Switching off an enzyme that plays an important role in sugar metabolism – glycolysis – would normally be expected to cause serious problems for cells. Surprisingly, the opposite is true as well: cells can become highly resistant to a specific form of cell death known as ferroptosis.
Unexpectedly, however, pharmacological inhibition of this enzyme using a special inhibitor produces the exact opposite effect: the intervention makes the cells more susceptible to cell death. The reason is that the inhibitor acts as a pharmacological "double agent." While it blocks the enzyme on the one hand, it simultaneously attacks another important protective protein. As a result, the cell loses one of its key defense mechanisms and dies.
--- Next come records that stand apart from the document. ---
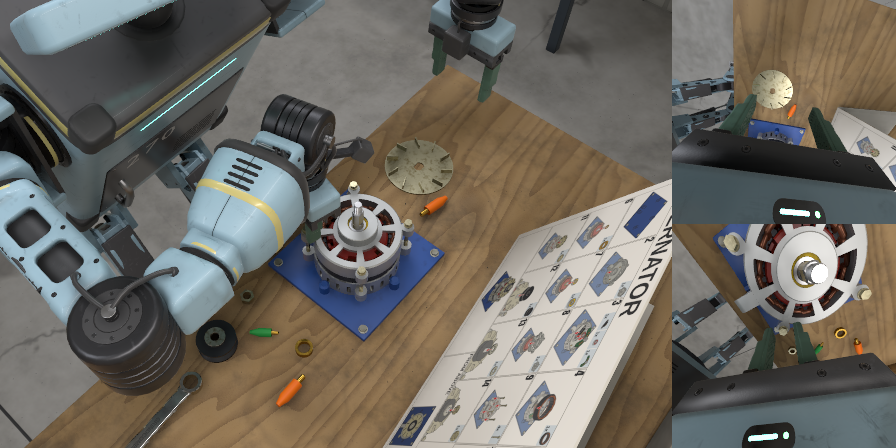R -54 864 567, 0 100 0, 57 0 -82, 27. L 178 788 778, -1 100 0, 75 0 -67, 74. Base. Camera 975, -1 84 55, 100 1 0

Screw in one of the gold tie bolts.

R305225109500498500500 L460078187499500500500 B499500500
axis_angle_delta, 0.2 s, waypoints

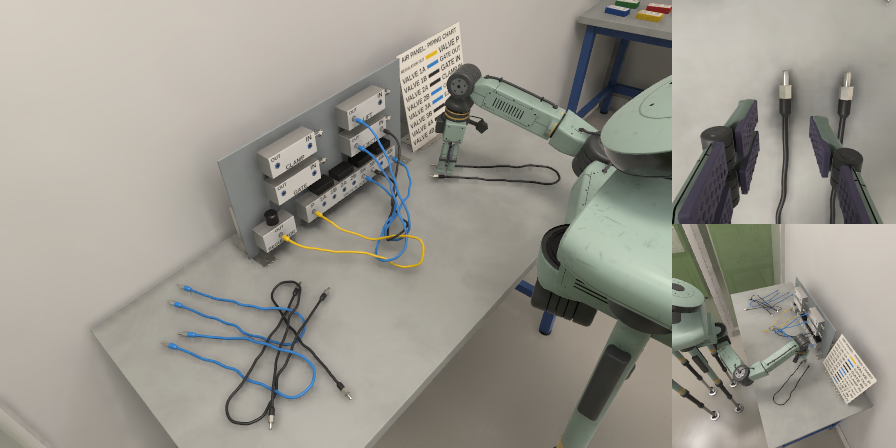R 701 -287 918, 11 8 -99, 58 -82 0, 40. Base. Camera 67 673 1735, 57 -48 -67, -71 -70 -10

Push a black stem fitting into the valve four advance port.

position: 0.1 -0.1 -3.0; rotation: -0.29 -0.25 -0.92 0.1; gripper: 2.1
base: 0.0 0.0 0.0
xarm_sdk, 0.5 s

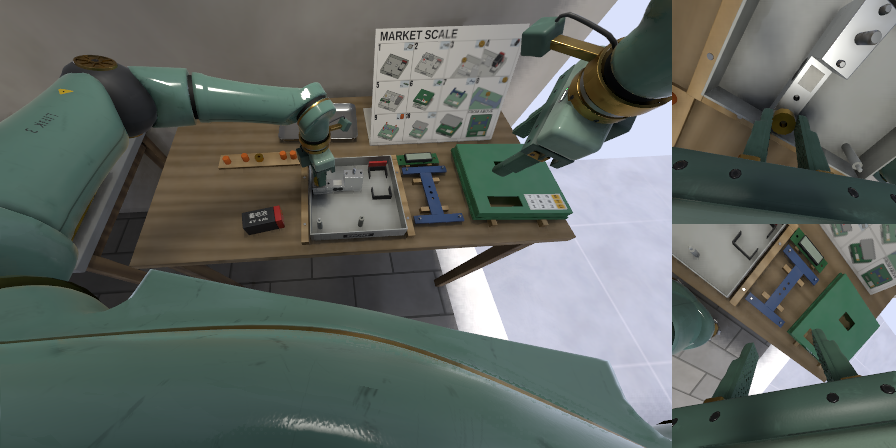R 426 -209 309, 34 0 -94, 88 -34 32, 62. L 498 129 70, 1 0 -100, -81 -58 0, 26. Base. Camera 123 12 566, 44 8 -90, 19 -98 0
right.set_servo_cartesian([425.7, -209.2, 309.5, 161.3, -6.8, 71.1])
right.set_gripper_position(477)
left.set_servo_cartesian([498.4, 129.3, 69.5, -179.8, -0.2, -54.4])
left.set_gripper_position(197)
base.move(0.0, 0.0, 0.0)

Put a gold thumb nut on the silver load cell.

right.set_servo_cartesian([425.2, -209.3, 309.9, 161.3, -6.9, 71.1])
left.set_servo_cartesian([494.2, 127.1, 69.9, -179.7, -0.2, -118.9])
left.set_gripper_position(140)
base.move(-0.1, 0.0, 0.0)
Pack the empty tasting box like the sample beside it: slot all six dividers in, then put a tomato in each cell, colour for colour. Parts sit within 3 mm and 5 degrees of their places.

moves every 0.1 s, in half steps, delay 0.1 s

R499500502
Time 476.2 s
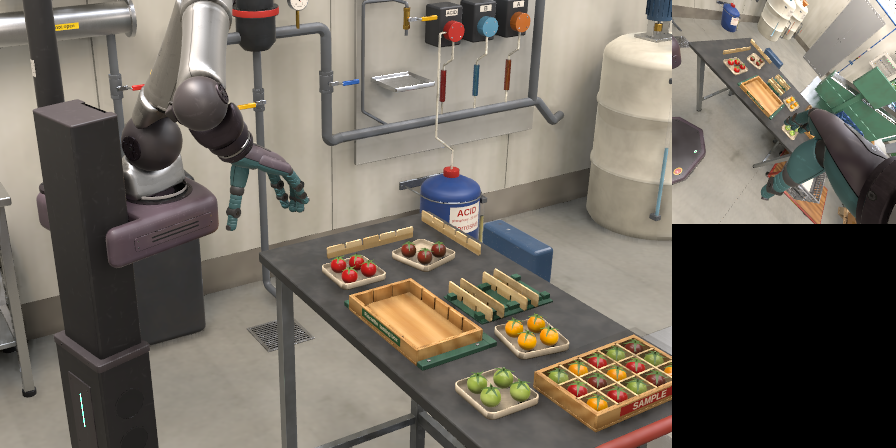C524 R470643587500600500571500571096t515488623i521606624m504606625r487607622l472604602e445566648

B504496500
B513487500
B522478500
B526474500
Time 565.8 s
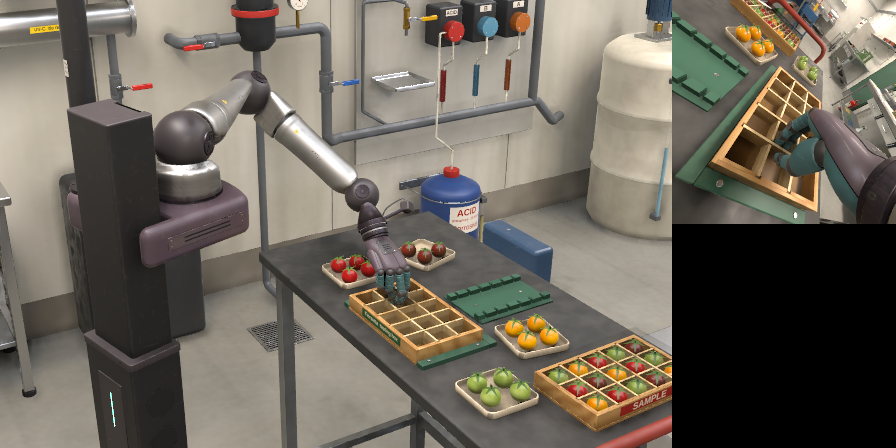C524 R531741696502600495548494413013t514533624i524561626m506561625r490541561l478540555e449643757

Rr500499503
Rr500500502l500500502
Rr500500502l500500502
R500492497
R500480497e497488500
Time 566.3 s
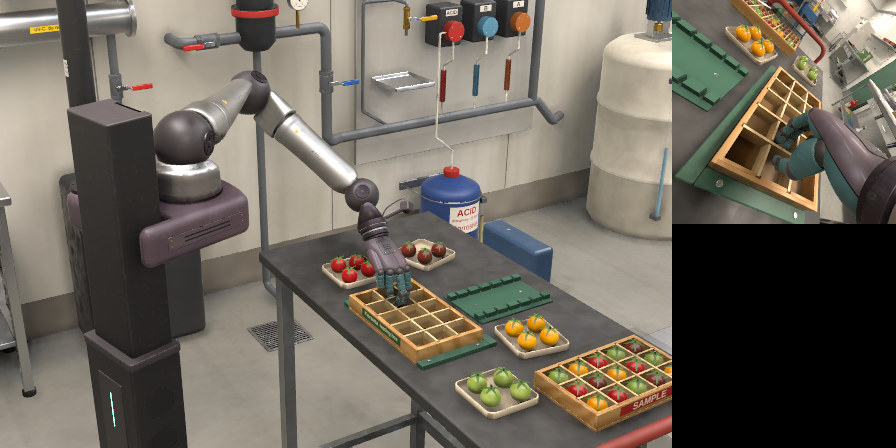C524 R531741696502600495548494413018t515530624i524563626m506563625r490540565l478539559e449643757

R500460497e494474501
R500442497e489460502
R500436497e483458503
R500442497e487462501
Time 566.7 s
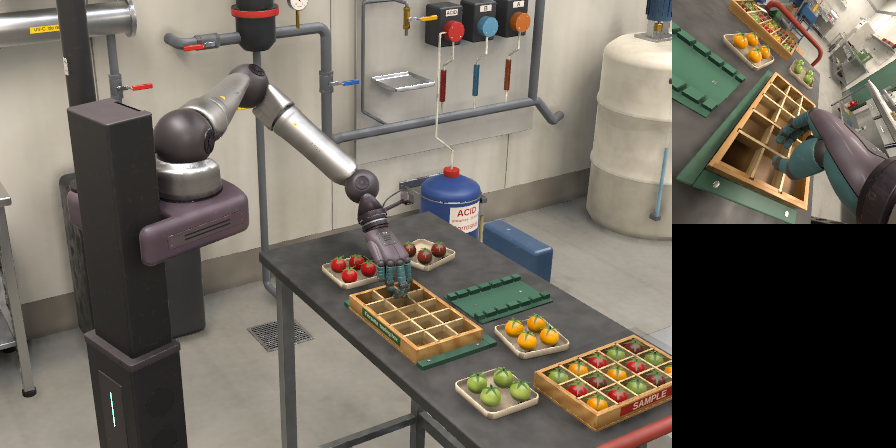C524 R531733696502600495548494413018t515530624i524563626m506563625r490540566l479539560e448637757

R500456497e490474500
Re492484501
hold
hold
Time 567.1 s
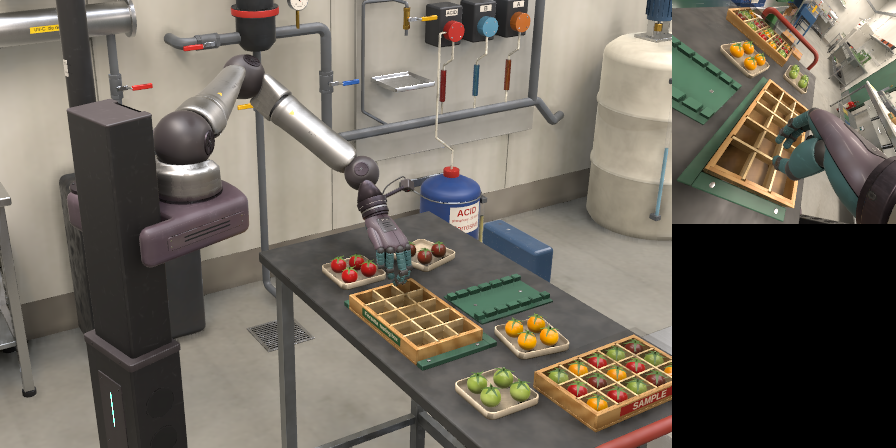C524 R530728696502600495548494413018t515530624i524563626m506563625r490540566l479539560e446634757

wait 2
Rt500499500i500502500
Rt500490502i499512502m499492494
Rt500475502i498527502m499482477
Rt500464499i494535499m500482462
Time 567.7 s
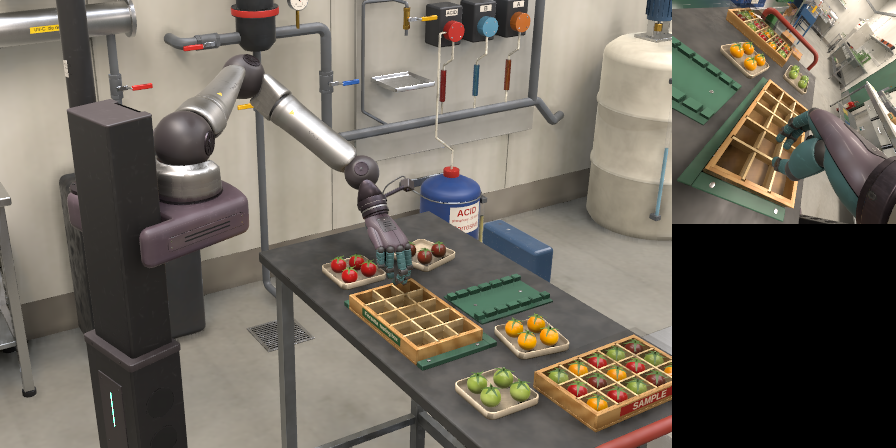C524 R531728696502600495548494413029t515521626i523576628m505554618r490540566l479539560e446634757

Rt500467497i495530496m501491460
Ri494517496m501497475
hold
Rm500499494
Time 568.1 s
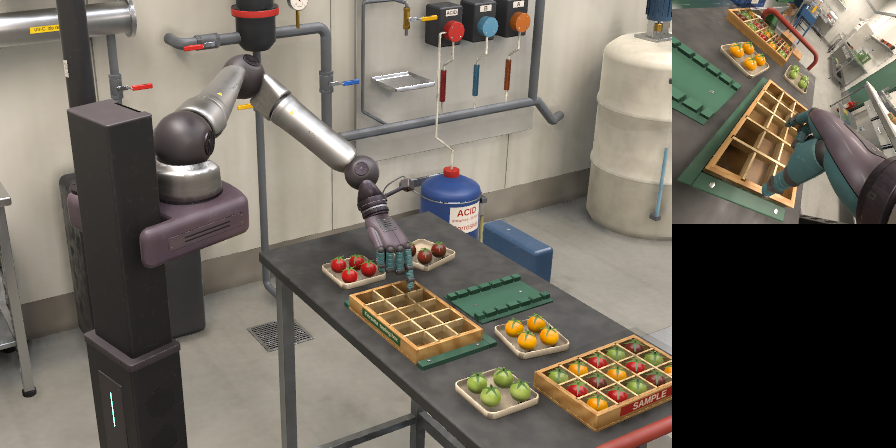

These are the central findings of a new study conducted by researchers at the Julius-Maximilians-Universität Würzburg. The study was led by Antje Gohla, Professor of Biochemical Pharmacology at the Chair of Pharmacology and Toxicology. The team has now published its findings in the journal Science Advances.
An Important Player in Neurodegenerative Diseases and Cancer
In medical research, ferroptosis has increasingly moved into the spotlight in recent years. Ferroptosis is an iron-dependent, oxidative process that destroys cellular stability. Since several tumors – particularly highly aggressive, therapy-resistant tumors – are sensitive to this mechanism, ferroptosis is regarded as a promising target for new therapeutic approaches. In neurodegenerative diseases or tissue damage, however, the opposite strategy applies: in these cases, ferroptosis causes excessive damage and the goal is to prevent this type of cell death in order to better protect the cells.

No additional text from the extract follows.